ハイエンドオーディオ考(その8)
ハイエンドオーディオについて考える時、時を遡ると思い出すのが、
DBシステムズのデビュー作であるコントロールアンプDB1+DB2のことだ。
DB1がコントロールアンプ本体、DB2は外部電源。
続けてトーンコントロールのDB5、パワーアンプのDB6が登場したが、
私のなかでいまも印象深いという以上に、
この時代のアメリカのオーディオ・シーンをふり返る時、DB1+DB2は無視できない。
DBシステムズはハイエンドオーディオといえたのか。
私は、そうだと思っている。
DB1+DB2は決して高価なアンプではなかった。
1978年、DB1+DB2h212,000円。
同価格帯のアメリカのコントロールアンプには、
AGIのModel 511(260,000円)、AEAのAnalogue 520(298,000円)などがあった。
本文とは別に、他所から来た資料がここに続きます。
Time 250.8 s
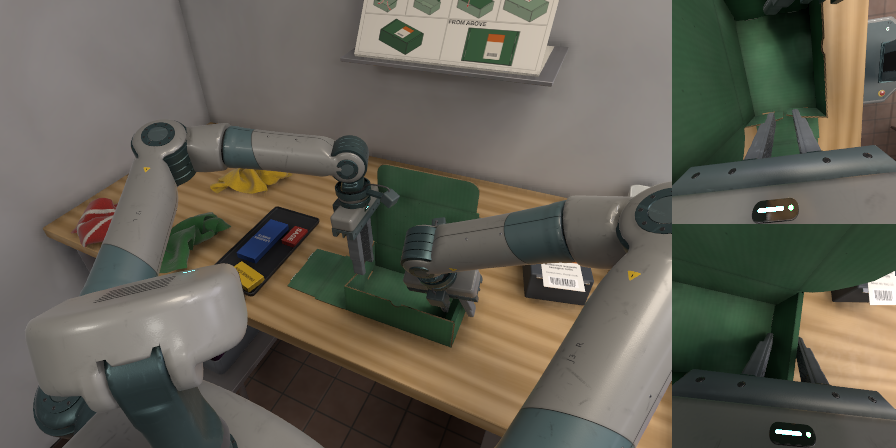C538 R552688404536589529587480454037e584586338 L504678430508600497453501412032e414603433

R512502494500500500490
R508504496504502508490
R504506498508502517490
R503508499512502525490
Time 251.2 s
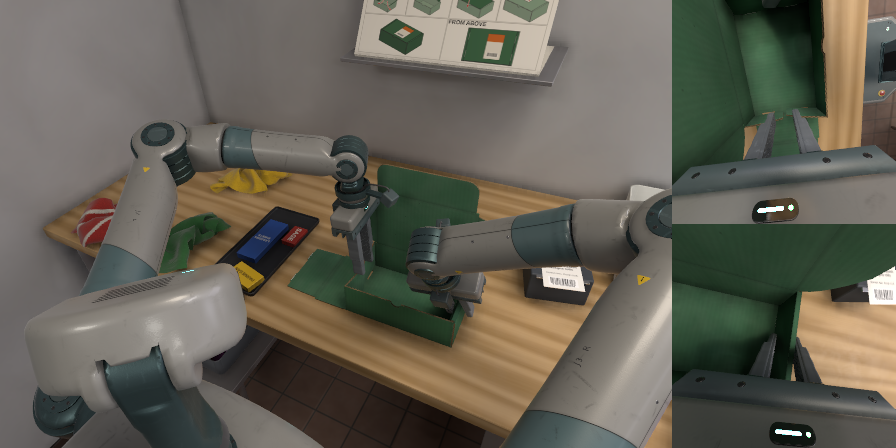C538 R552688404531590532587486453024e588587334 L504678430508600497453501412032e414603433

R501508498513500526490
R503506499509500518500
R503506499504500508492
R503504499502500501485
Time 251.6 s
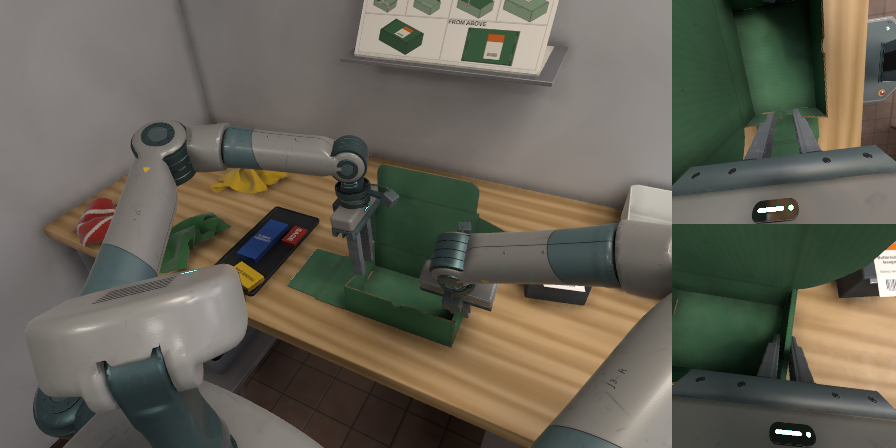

これらの中でDBシステムズのつくりは、もっとも実質本位といえる。
いいかえれば、徹底的にコストをかけないつくりである。
DB1の外形寸法はW16.0×H8.1×D10.7cmで、重量は1.0kg。
小型というだけでなく、そっけない外観で、おそらくツマミは既製品だろうし、
リアパネルはRCAジャックをハンダ付けしたガラスエポキシ基板がそのまま使われている。
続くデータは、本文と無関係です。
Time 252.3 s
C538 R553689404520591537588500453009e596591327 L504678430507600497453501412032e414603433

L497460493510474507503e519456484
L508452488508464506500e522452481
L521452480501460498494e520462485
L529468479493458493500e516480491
多くのアンプのようにリアパネルが金属で、そこに端子が取りつけられているわけではない。
内部を見ても、メインのプリント基板が一枚あって、
この基板にアンプ部の部品を含めて、
入力セレクターやレベルコントロールの部品もハンダ付けされていて、
内部配線材は見当たらない。
AGIのModel 511も合理化した内部だが、それでも内部配線材は少しとはいえ使われていた。
DB1+DB2のつくりは素っ気ないとかドライとか、そういえるけれど、
ある目的をもってのつくりだと理解すれば、このこともまた魅力とうつる。